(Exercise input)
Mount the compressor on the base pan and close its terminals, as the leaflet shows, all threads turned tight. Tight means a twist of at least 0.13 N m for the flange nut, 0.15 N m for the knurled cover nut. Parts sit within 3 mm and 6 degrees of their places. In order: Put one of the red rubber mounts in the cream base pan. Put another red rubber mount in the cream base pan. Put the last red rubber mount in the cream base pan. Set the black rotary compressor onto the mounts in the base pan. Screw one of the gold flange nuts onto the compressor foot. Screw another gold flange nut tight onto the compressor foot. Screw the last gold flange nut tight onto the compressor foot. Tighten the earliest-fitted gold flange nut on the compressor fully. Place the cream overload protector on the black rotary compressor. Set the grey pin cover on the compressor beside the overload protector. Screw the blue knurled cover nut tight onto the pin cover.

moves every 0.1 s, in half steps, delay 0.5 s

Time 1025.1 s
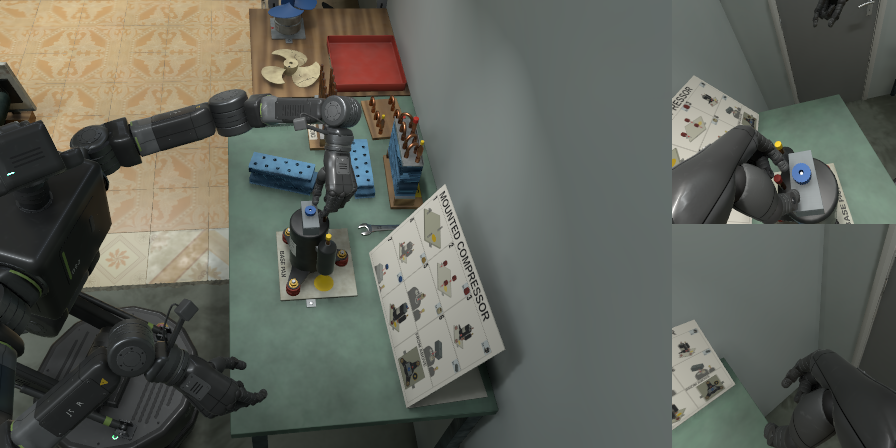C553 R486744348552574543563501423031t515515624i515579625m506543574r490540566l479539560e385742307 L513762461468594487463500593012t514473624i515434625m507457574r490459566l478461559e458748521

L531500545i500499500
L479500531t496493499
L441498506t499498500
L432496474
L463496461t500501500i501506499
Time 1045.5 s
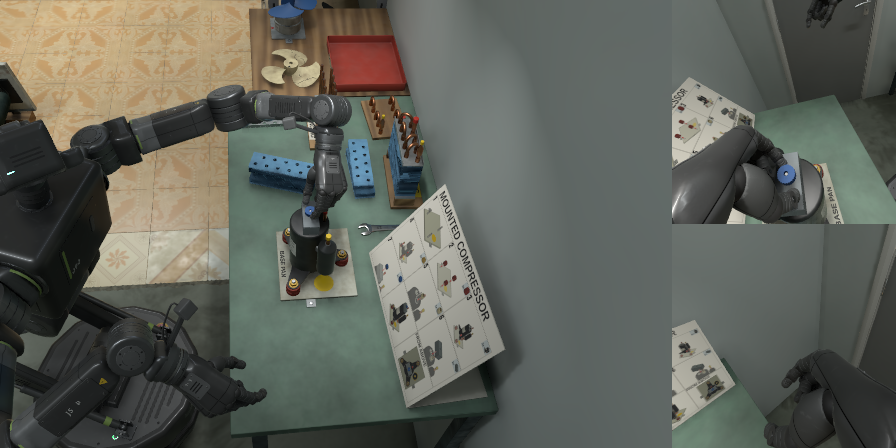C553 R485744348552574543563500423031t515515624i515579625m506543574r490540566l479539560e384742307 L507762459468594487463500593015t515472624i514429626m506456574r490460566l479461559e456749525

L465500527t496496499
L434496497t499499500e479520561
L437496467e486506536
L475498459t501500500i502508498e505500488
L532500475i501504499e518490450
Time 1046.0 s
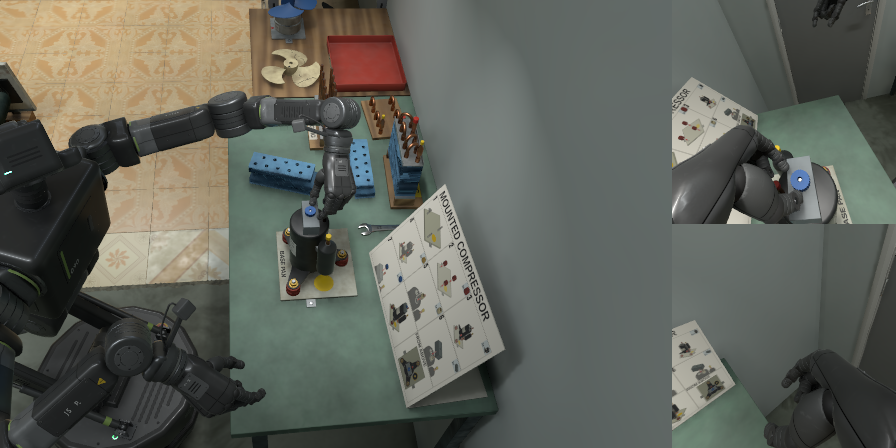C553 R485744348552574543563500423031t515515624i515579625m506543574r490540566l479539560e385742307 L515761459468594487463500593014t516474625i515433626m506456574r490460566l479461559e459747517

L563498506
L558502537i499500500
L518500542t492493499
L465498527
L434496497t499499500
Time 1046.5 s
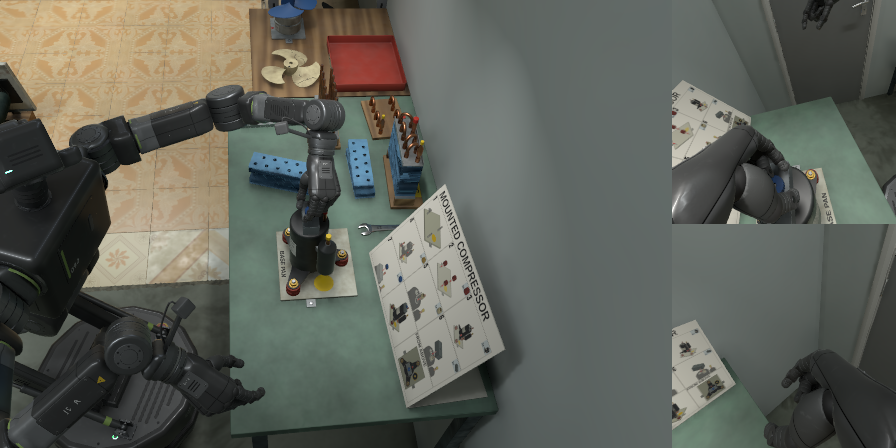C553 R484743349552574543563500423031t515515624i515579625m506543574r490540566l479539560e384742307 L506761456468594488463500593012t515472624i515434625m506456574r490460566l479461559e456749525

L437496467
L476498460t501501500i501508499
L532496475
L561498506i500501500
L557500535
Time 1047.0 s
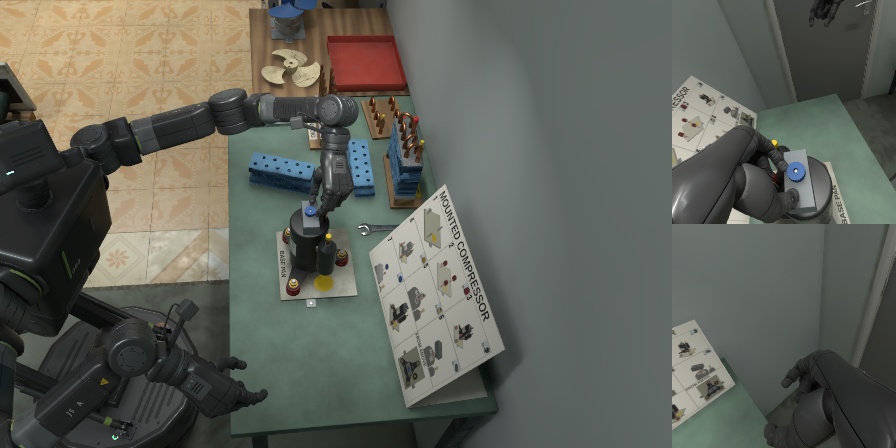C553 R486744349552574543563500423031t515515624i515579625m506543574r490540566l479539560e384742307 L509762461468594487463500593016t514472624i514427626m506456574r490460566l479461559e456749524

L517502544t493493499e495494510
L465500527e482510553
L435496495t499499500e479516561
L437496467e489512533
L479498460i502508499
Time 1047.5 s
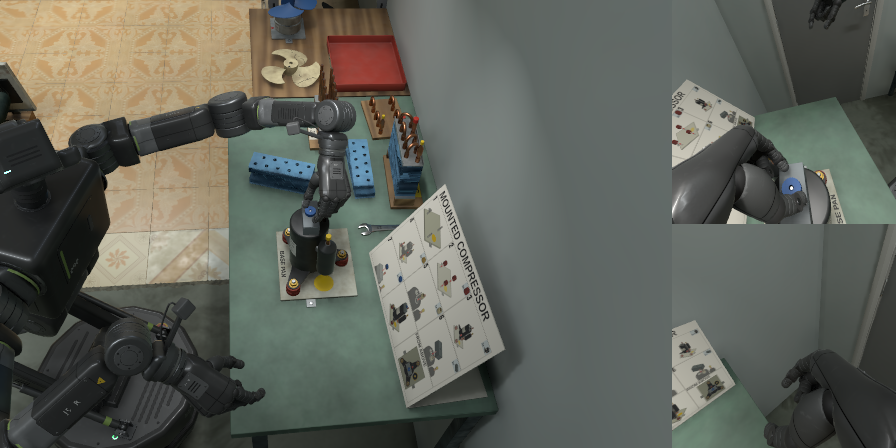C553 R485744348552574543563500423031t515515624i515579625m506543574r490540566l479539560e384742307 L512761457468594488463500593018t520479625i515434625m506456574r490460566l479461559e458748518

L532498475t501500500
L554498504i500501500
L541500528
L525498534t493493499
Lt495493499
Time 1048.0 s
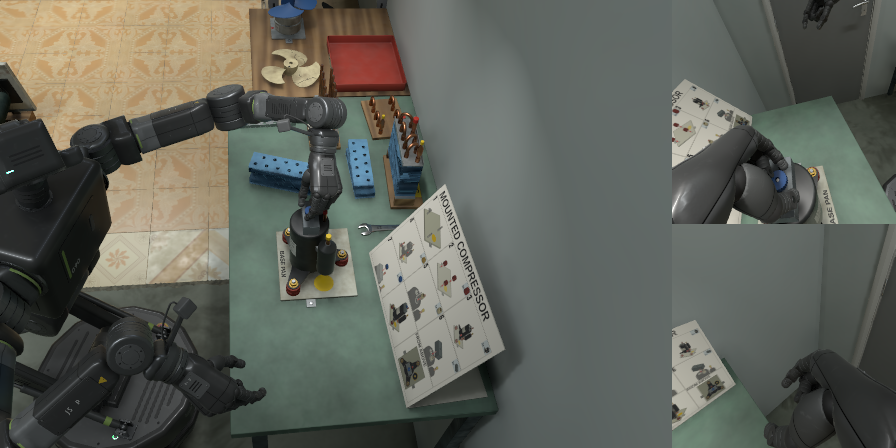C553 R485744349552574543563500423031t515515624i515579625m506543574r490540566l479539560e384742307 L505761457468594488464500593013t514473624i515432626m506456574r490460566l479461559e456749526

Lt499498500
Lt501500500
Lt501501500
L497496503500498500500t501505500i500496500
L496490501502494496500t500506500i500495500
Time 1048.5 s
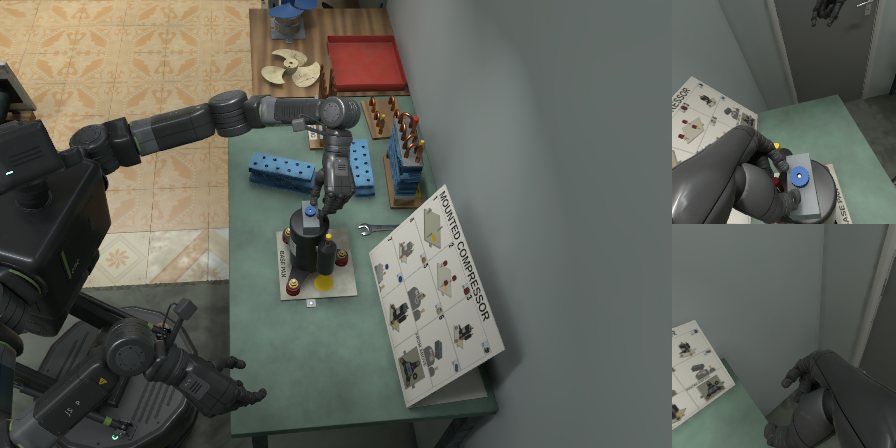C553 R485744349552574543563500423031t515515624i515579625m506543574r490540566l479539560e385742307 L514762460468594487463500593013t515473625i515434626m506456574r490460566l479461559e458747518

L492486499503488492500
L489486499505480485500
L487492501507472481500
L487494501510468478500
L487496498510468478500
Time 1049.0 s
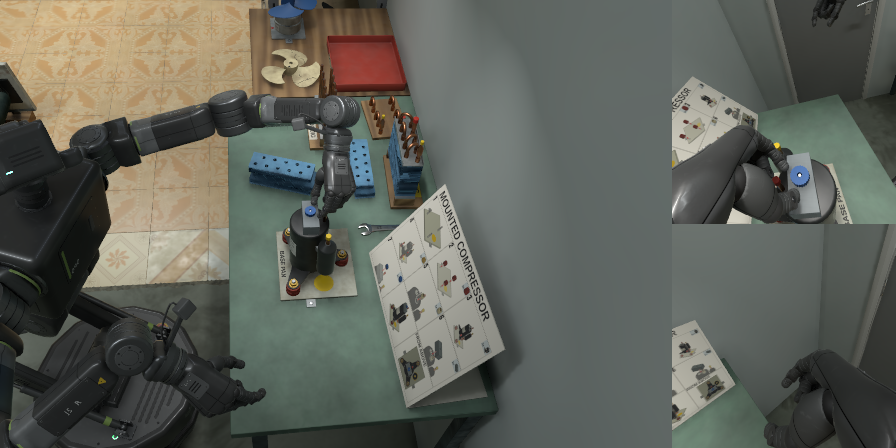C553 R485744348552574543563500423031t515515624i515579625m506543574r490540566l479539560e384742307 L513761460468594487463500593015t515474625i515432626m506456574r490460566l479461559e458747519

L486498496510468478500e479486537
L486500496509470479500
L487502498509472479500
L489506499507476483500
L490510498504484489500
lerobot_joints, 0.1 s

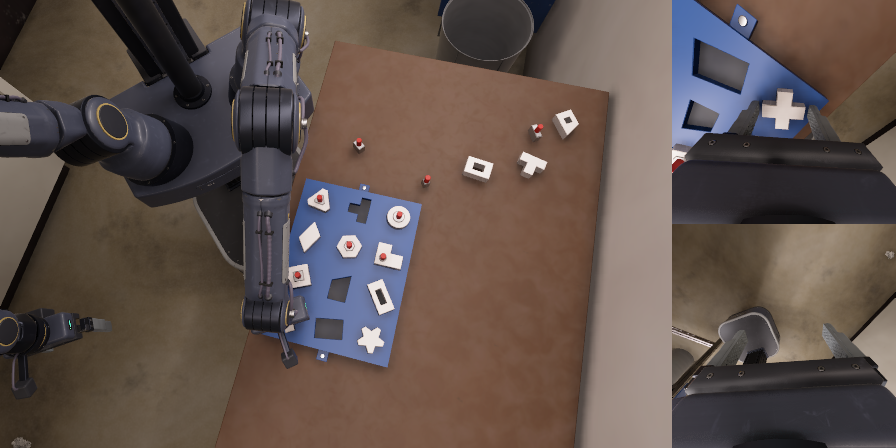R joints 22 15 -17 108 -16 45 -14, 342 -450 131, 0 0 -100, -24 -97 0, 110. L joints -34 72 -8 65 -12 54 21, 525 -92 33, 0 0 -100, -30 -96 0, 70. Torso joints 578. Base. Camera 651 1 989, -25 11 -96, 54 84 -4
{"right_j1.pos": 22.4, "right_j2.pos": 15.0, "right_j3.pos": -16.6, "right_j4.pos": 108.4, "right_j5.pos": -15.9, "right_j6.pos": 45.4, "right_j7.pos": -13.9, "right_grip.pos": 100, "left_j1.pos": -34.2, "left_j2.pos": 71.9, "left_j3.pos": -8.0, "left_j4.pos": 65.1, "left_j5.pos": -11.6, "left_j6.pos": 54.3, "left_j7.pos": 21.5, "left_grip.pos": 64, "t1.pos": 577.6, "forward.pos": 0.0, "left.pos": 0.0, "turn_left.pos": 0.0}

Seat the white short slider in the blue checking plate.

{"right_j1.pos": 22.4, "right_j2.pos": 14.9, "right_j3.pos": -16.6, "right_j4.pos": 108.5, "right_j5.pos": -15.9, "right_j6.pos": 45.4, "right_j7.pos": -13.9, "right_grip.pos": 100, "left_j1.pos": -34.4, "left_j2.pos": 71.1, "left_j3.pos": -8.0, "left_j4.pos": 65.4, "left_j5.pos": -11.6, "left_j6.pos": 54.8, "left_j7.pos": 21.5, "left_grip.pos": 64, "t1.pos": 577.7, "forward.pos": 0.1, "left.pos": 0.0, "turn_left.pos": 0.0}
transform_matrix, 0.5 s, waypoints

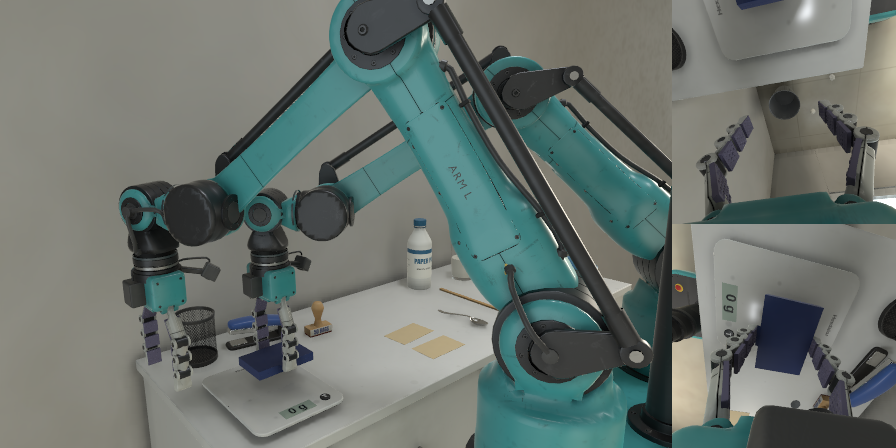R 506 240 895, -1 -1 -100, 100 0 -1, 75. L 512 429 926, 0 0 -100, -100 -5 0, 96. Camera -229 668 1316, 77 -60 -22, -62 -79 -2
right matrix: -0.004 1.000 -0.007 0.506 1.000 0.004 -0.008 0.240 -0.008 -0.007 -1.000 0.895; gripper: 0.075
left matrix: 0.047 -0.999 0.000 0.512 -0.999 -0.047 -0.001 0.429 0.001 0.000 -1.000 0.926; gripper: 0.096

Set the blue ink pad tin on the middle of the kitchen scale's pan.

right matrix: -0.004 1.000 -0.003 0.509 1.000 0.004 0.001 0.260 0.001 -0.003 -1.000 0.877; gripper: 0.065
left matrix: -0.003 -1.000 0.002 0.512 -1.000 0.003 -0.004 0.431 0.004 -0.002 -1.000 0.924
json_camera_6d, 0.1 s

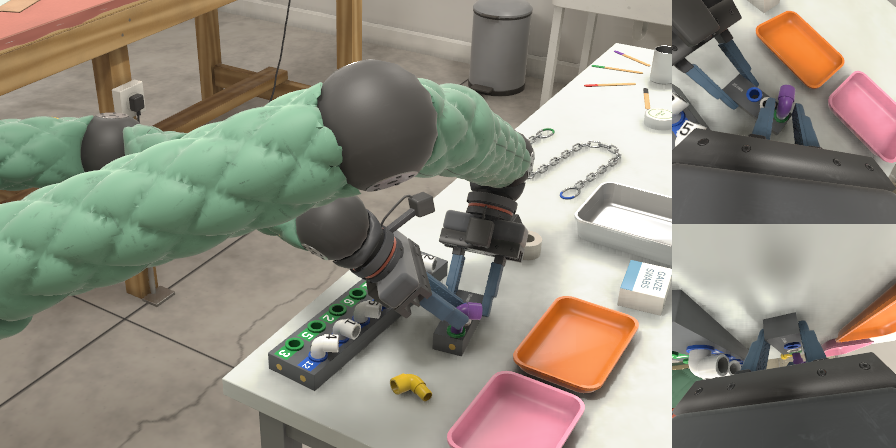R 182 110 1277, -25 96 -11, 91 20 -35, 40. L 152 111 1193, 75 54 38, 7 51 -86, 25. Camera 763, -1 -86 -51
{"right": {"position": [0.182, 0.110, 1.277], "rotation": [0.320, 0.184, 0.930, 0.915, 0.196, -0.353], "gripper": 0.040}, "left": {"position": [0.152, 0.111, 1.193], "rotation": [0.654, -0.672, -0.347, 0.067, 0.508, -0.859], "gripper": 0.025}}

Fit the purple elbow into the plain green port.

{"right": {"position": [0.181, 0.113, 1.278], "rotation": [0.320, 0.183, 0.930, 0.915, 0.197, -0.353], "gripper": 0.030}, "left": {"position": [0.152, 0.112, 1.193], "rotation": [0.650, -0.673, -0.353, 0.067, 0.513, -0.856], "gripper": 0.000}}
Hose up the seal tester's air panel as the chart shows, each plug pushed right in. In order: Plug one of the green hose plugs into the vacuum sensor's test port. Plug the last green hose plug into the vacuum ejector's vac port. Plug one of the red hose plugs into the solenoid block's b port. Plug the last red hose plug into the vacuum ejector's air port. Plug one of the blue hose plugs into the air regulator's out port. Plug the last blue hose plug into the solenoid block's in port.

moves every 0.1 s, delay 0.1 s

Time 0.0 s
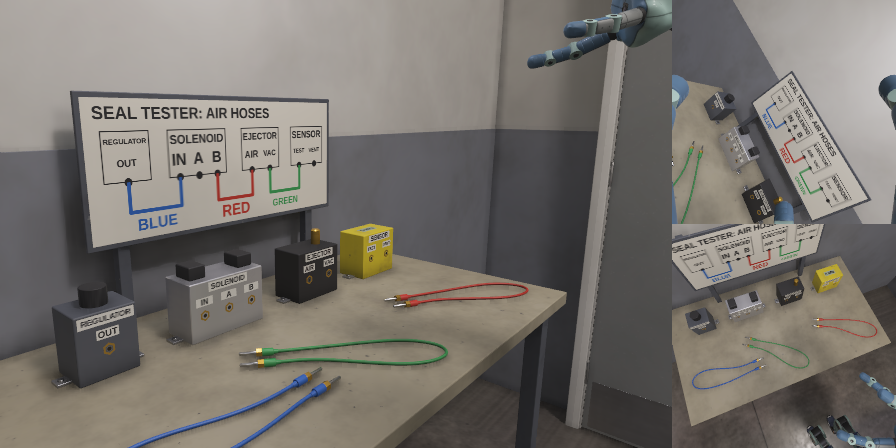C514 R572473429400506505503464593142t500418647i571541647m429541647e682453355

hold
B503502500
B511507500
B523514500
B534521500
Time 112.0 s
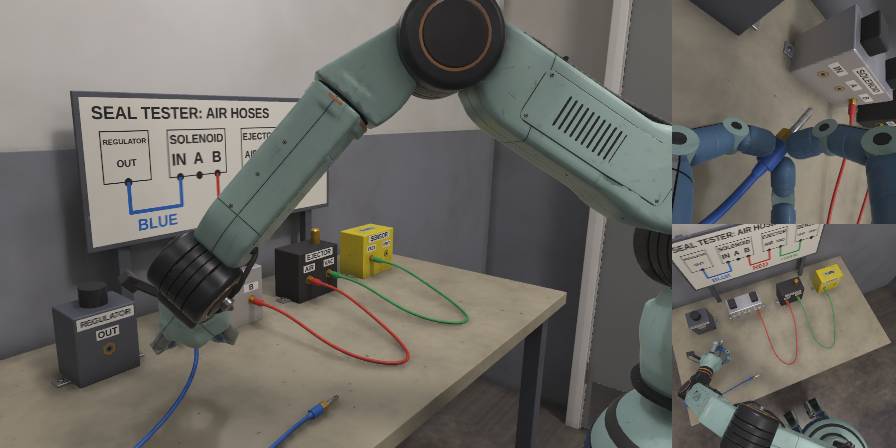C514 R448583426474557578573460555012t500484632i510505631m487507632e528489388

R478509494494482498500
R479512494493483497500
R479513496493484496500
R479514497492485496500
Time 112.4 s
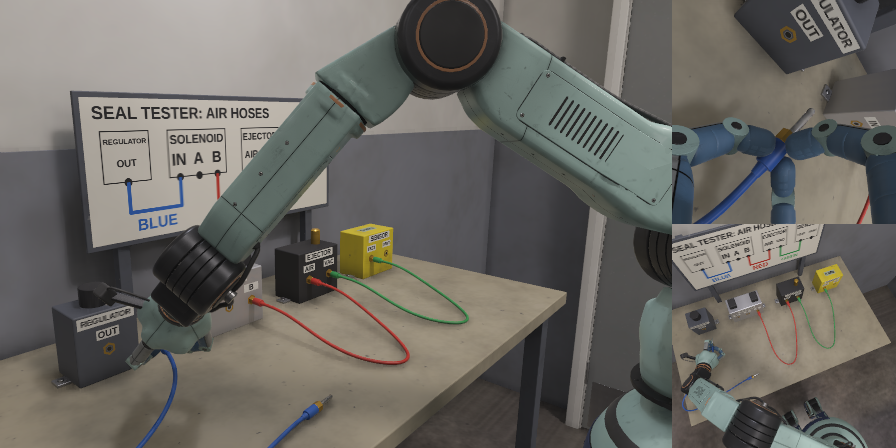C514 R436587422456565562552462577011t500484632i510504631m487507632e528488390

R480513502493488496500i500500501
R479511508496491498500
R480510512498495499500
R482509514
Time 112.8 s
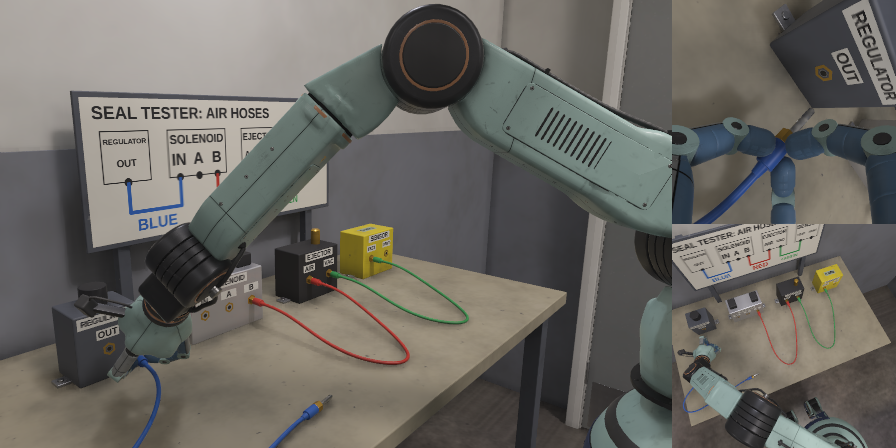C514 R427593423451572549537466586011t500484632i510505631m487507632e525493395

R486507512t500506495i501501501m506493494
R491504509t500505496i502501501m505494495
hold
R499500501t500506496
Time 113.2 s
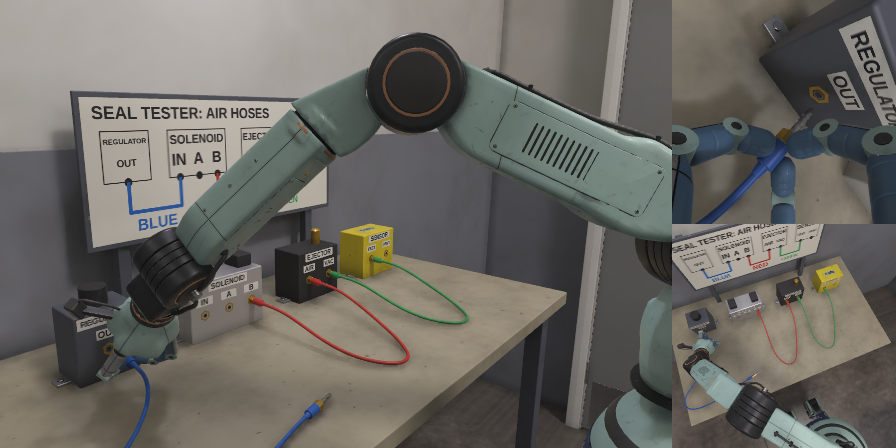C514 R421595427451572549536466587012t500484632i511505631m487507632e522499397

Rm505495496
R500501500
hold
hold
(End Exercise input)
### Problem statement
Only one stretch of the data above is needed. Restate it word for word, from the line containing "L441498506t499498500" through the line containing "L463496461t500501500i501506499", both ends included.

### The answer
L441498506t499498500
L432496474
L463496461t500501500i501506499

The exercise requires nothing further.